Entrevista a la profesora Lourdes Escobar
En nuestra comunidad educativa contamos con docentes capacitados y comprometidos con una educación inclusiva, capaces de reconocer las necesidades, habilidades y potencial de cada estudiante. Su preparación, vocación y sensibilidad les permiten crear espacios de aprendizaje donde todas las personas se sienten respetadas, valoradas y acompañadas.
En esta entrevista conoceremos la inspiradora experiencia de la profesora Lourdes Escobar, docente y entrenadora que, durante más de 24 años, ha utilizado la gimnasia como una herramienta de inclusión, crecimiento personal y desarrollo integral para niños, jóvenes y adultos con necesidades educativas especiales.
1. ¿Qué significa para usted ser docente?
Ser docente es una vocación y un compromiso con cada estudiante.

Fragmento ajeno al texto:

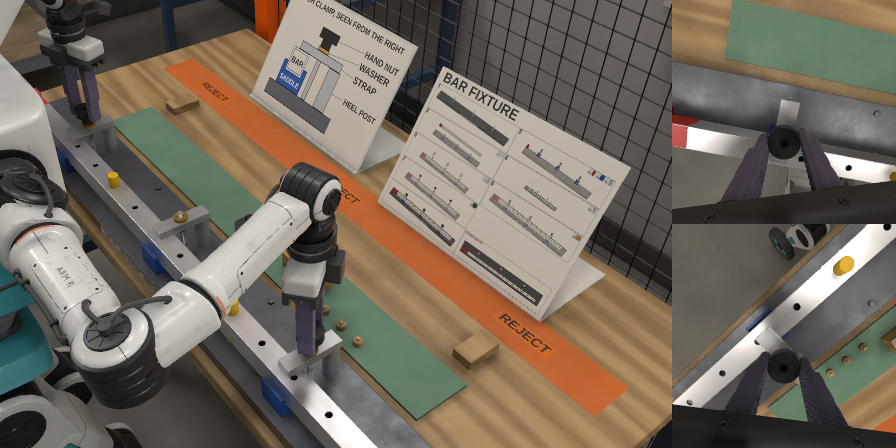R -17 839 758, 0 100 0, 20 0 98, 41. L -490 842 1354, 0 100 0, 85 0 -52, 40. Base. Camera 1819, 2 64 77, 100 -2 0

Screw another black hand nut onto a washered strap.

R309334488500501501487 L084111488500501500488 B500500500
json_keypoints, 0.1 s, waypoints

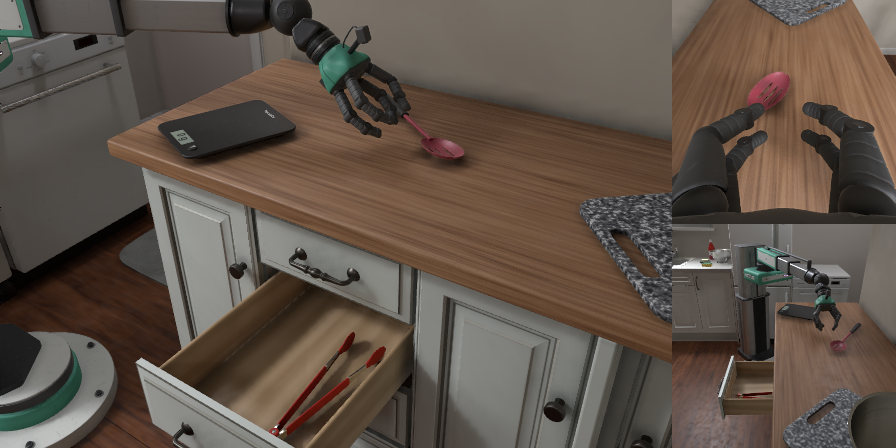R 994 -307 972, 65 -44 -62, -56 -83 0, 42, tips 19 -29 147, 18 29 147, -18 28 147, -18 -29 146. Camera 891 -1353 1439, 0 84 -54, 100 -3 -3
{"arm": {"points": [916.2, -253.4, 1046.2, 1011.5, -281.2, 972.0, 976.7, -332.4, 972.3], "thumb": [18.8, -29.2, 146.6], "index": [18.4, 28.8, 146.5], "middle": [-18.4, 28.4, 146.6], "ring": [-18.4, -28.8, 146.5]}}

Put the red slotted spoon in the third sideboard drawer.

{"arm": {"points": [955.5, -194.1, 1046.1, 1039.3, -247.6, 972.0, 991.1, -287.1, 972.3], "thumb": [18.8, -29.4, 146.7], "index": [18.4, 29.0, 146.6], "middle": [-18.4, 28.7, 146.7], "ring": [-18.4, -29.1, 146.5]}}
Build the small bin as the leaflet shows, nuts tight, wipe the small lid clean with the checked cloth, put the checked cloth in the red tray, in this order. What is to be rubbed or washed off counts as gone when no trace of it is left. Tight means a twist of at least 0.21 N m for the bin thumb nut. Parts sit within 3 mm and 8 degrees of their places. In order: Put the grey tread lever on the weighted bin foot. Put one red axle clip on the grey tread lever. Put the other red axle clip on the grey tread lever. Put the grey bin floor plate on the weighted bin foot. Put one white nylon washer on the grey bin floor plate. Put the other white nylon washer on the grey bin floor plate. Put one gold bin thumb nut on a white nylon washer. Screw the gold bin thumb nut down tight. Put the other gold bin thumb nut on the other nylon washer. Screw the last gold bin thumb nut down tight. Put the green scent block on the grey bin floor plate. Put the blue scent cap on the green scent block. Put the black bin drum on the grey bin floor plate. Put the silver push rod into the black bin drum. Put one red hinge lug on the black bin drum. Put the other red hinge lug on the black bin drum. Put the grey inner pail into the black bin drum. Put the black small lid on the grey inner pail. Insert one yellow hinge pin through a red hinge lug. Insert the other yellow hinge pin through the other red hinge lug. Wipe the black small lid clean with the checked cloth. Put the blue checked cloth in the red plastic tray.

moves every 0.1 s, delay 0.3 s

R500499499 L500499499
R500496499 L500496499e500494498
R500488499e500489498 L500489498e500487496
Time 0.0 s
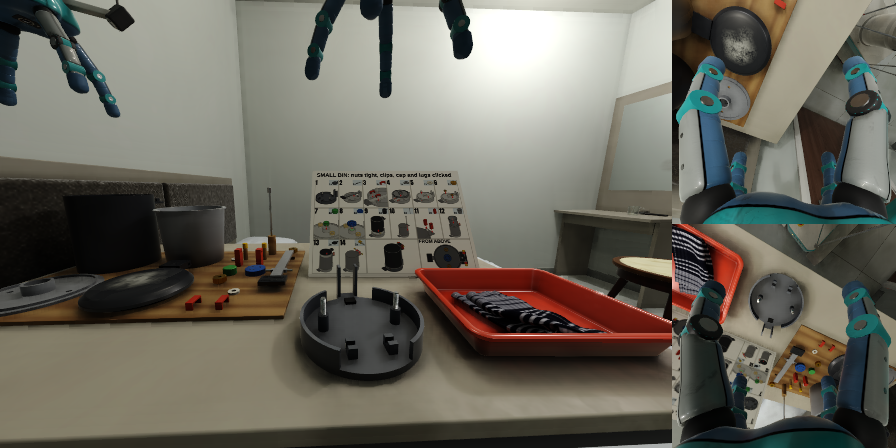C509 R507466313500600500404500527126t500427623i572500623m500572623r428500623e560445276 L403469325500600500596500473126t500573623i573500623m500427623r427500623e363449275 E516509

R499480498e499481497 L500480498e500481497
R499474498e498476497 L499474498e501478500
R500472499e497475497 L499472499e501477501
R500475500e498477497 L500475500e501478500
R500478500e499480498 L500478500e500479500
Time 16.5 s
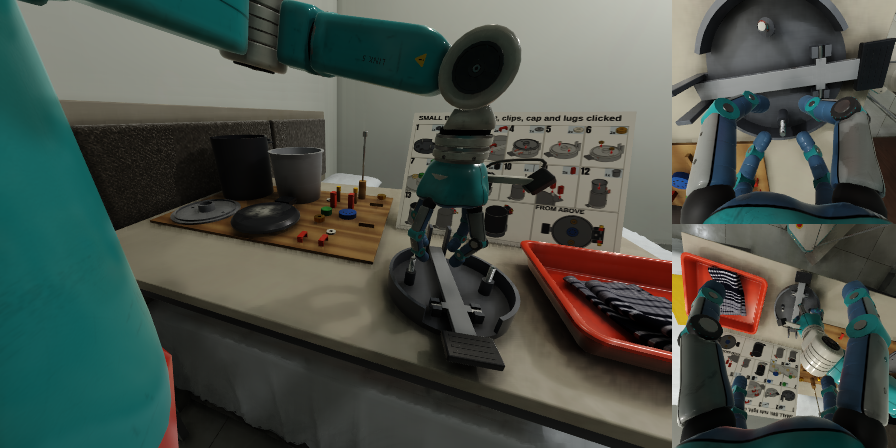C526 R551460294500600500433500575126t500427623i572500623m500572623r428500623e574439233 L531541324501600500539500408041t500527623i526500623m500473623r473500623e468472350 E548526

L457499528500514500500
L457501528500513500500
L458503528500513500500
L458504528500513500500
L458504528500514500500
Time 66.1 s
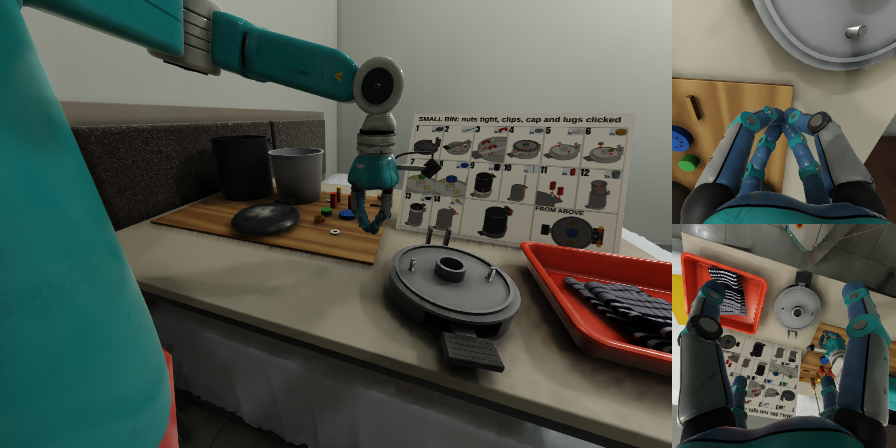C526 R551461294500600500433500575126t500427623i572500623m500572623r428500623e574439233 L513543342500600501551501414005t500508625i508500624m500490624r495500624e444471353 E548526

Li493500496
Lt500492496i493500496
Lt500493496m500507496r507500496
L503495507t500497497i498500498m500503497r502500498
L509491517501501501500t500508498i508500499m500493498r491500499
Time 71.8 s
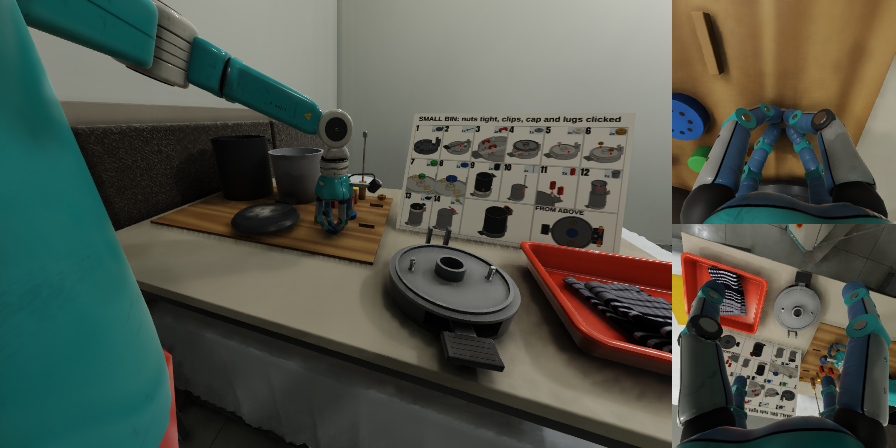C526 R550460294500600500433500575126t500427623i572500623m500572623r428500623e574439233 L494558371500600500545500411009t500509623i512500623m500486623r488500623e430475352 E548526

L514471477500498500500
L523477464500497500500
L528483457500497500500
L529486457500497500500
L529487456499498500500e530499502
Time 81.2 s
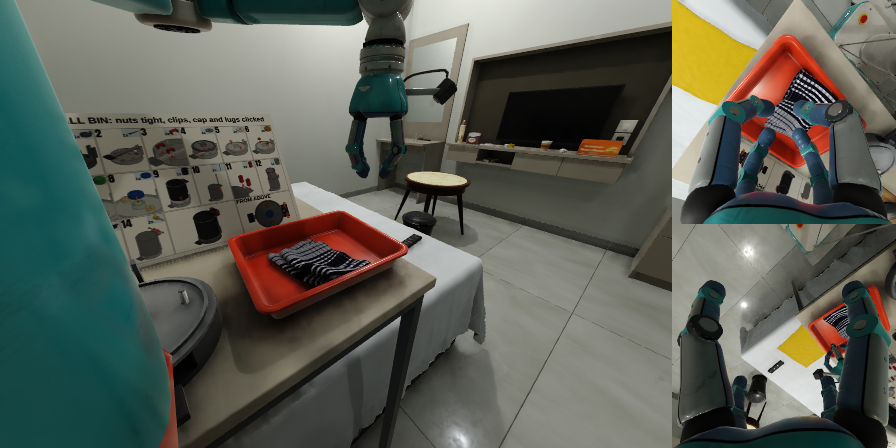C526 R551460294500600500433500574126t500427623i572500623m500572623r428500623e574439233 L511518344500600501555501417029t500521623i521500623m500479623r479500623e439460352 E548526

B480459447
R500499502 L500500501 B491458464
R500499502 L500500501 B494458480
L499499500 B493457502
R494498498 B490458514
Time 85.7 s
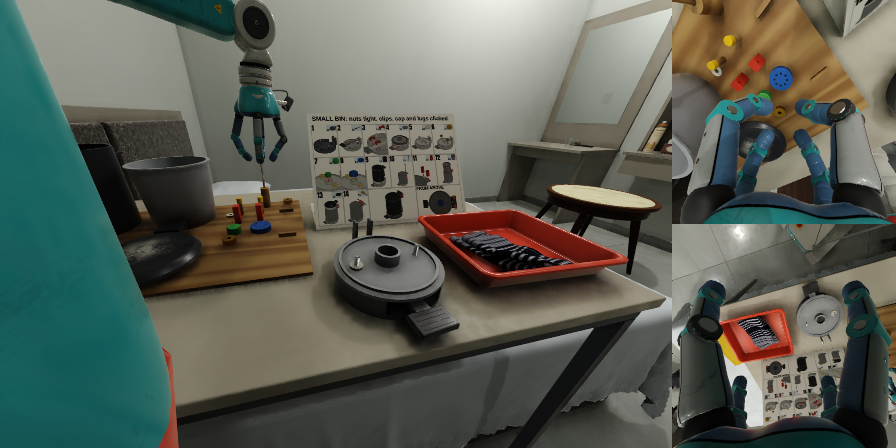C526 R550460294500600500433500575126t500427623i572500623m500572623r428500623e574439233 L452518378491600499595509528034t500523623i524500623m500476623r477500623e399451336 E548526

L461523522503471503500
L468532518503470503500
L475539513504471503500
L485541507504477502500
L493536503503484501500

Es tener la oportunidad de enseñar con amor, transmitir conocimientos y compartir experiencias, integrando normas y valores que contribuyan a una convivencia respetuosa.
También significa demostrar que todas las personas pueden aprender, participar y convivir cuando reciben el acompañamiento, la comprensión y las oportunidades que necesitan.
2. ¿Cómo nació su conexión con la gimnasia inclusiva?
La gimnasia artística y la gimnasia rítmica son disciplinas que practiqué desde muy joven. Participé en competencias intercolegiales y provinciales, hasta llegar a formar parte de la Selección Nacional de Panamá.
Esta formación me permitió aceptar la invitación de una organización no gubernamental para convertirme en entrenadora de gimnasia rítmica femenina. El objetivo principal del programa era promover la inclusión deportiva de niños, jóvenes y adultos con necesidades educativas especiales, entre ellos personas con síndrome de Down, autismo y discapacidad intelectual.
Al principio fue un gran reto. Me hacía muchas preguntas: ¿cómo debía enseñarles?, ¿qué metodología debía utilizar?, ¿funcionaría mejor la demostración visual o la explicación verbal? Sin embargo, el interés, la disposición y el entusiasmo del grupo me motivaron a continuar.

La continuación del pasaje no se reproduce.